After World War II, savage Stalinism begun, not only in Hungary but in many other countries as well. In Budapest Socialist Realism appeared, the so-called ‘Stalin-baroque’. The cityscape has changed thoroughly, the National Theatre was demolished, and a remarkable housing program (20 years) was launched in the outer districts. In the capital, shops with simple windows were waiting for the customers, all of them were owned by the state. Although there were many goods in short supply, the trade was continuous. At the Hungarian Revolution of 1956, 23rd October, the center was Budapest. The second half of the 1960’s meant finishing the reconstruction after the war’s damages. The bridges had been rebuilt; the last one, Elizabeth bridge in 1964.
Films of the 1960’s
Hungarian film industry of the sixties could be characterized by conveying passive and active resistance, and it was obsessed with an idea of the power relations and ideologies. A bizarre symbiosis can be observed in films that were based on political crosstalks and symbols, which meant the connection between the public and foulmouthed artists with self-cenzorship, against the boastful state. The most important directors of the era were Miklós Jancsó, István Szabó, Károly Makk – all of them have world fame, their films have been well-known in many European countries.
The happiest shed
After the retaliation, following the Hungarian Revolution of 1956, the lifestyle of Hungarian society had radically transformed. The number of tourists traveling abroad had increased, more and more cars came into the country. In 1970, the first sector of the east-west subway line became ready for using, and in 1976, the first sector of the north-south line was launched. Hungary became the “happiest shed” among the socialist countries. The explanation of it could be that from political point of view, uncertainty could be felt from the communist leadership; ‘whoever is not against us is for us’ claimed by Janos Kadar.
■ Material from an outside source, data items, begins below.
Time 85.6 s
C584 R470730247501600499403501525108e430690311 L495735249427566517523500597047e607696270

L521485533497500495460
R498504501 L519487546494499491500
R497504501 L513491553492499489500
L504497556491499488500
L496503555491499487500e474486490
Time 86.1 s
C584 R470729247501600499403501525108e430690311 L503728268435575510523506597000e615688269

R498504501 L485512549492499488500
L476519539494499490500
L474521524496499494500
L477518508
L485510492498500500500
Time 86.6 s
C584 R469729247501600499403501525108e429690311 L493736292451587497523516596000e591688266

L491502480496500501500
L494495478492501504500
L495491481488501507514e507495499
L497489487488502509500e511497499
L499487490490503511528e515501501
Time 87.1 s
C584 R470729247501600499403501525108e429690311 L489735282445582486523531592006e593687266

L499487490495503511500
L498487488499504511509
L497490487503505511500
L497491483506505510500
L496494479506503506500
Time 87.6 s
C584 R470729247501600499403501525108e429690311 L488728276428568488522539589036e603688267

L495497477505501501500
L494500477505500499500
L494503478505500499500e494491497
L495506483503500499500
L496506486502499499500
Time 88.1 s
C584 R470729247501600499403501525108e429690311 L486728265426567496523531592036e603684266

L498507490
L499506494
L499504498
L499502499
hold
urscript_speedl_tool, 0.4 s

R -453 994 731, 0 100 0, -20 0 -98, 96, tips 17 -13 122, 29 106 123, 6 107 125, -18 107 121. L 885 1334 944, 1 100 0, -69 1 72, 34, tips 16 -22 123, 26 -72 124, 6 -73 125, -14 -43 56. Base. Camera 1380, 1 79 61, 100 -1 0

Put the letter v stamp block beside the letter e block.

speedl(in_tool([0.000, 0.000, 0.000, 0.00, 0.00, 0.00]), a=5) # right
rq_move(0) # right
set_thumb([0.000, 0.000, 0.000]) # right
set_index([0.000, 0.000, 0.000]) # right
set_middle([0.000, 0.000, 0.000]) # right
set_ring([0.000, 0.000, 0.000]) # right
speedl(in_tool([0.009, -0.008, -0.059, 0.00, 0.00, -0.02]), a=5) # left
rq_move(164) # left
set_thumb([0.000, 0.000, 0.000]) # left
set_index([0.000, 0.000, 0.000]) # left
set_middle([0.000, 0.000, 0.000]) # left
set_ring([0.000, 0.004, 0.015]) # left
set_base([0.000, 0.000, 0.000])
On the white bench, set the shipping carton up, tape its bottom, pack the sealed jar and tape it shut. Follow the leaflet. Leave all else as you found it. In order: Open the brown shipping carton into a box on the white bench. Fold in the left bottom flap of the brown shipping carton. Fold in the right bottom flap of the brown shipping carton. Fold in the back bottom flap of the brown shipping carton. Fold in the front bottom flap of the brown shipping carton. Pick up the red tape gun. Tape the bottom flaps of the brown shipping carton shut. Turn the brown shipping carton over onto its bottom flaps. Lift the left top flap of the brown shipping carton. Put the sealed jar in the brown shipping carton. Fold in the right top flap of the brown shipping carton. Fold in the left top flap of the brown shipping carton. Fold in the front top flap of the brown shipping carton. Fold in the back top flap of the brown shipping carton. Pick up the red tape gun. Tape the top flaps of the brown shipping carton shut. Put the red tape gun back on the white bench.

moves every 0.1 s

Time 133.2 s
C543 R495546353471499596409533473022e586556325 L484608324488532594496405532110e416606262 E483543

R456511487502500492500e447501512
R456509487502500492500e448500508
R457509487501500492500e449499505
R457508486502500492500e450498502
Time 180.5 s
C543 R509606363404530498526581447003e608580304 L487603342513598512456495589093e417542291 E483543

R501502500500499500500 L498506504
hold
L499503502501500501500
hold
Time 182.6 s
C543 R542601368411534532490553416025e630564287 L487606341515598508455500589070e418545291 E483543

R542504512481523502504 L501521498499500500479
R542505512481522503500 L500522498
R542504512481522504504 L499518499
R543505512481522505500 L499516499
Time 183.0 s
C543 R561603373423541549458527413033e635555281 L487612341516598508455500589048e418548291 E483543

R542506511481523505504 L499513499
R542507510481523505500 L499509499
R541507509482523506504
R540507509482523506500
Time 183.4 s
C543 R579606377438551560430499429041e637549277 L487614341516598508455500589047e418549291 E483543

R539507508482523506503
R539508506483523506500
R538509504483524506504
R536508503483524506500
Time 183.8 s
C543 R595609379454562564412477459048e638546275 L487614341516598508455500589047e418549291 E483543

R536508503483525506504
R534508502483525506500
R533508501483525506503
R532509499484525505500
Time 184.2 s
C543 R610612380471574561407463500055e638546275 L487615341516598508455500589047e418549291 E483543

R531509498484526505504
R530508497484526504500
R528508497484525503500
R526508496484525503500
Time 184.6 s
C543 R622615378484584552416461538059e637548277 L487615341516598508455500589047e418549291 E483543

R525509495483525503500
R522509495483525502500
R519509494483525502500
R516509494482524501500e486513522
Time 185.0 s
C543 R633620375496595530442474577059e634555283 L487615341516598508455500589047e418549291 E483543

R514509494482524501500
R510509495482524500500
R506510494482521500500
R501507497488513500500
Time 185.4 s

End of Communism in Hungary
In the 20th century Hungarian history, the 1989-90’s turning point was similar to the 1918-19’s (post-dualism, Hungarian Republic and Horty-era) and the 1944-48’s ones. All the three turns can be characterized by totally changing the system of domination: institutes, existing for many decades, institutions and regulations, both written and unwritten norms, habits had disappeared. With a series of political reforms, the dictatorial one-party system changed to multi-party parliamentary democracy, and many cardinal changes happened with the economy and society as well. With the transition into capitalism – based on the primary state ownership over private properties – had been replaced. However, the penetration of market relations and the economic crisis, after some political changes, eventuated many significant changes in the population’s income brackets and in the evolution of income inequality as well.
After the end of Communism, infrastructure developments began in Budapest, included the Nagykörút, the Kisföldalatti, the Lágymányosi bridge, the Millenáris or the Infopark. The Palace of Arts recovered, the new National Theatre, the Eiffel Square and the Corvin quarter as well. In 2007, after decades began the construction of the 4th metro line.